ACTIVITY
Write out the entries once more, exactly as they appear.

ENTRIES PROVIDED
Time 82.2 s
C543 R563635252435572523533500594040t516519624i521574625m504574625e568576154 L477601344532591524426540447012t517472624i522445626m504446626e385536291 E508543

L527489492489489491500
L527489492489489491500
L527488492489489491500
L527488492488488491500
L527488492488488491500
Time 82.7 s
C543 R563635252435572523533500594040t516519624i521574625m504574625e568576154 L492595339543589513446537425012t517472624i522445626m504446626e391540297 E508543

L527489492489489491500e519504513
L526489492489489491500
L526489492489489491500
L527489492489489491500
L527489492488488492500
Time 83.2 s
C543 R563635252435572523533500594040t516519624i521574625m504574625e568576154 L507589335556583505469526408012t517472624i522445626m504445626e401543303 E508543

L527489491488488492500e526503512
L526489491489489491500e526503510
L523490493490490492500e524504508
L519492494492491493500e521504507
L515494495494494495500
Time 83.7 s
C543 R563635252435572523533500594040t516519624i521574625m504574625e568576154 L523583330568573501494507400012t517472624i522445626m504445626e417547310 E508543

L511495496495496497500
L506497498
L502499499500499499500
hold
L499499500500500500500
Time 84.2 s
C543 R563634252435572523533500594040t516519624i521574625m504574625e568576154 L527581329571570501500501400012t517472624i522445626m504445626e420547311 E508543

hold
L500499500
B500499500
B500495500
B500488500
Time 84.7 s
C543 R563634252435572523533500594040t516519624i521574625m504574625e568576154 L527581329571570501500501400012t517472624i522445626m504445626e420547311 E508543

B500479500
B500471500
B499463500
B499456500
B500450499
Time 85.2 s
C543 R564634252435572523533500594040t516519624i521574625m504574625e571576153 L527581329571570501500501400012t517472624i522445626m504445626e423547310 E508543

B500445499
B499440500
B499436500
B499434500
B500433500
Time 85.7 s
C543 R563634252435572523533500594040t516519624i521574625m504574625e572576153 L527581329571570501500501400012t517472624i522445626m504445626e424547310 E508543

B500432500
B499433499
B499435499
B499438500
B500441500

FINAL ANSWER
Time 82.2 s
C543 R563635252435572523533500594040t516519624i521574625m504574625e568576154 L477601344532591524426540447012t517472624i522445626m504446626e385536291 E508543

L527489492489489491500
L527489492489489491500
L527488492489489491500
L527488492488488491500
L527488492488488491500
Time 82.7 s
C543 R563635252435572523533500594040t516519624i521574625m504574625e568576154 L492595339543589513446537425012t517472624i522445626m504446626e391540297 E508543

L527489492489489491500e519504513
L526489492489489491500
L526489492489489491500
L527489492489489491500
L527489492488488492500
Time 83.2 s
C543 R563635252435572523533500594040t516519624i521574625m504574625e568576154 L507589335556583505469526408012t517472624i522445626m504445626e401543303 E508543

L527489491488488492500e526503512
L526489491489489491500e526503510
L523490493490490492500e524504508
L519492494492491493500e521504507
L515494495494494495500
Time 83.7 s
C543 R563635252435572523533500594040t516519624i521574625m504574625e568576154 L523583330568573501494507400012t517472624i522445626m504445626e417547310 E508543

L511495496495496497500
L506497498
L502499499500499499500
hold
L499499500500500500500
Time 84.2 s
C543 R563634252435572523533500594040t516519624i521574625m504574625e568576154 L527581329571570501500501400012t517472624i522445626m504445626e420547311 E508543

hold
L500499500
B500499500
B500495500
B500488500
Time 84.7 s
C543 R563634252435572523533500594040t516519624i521574625m504574625e568576154 L527581329571570501500501400012t517472624i522445626m504445626e420547311 E508543

B500479500
B500471500
B499463500
B499456500
B500450499
Time 85.2 s
C543 R564634252435572523533500594040t516519624i521574625m504574625e571576153 L527581329571570501500501400012t517472624i522445626m504445626e423547310 E508543

B500445499
B499440500
B499436500
B499434500
B500433500
Time 85.7 s
C543 R563634252435572523533500594040t516519624i521574625m504574625e572576153 L527581329571570501500501400012t517472624i522445626m504445626e424547310 E508543

B500432500
B499433499
B499435499
B499438500
B500441500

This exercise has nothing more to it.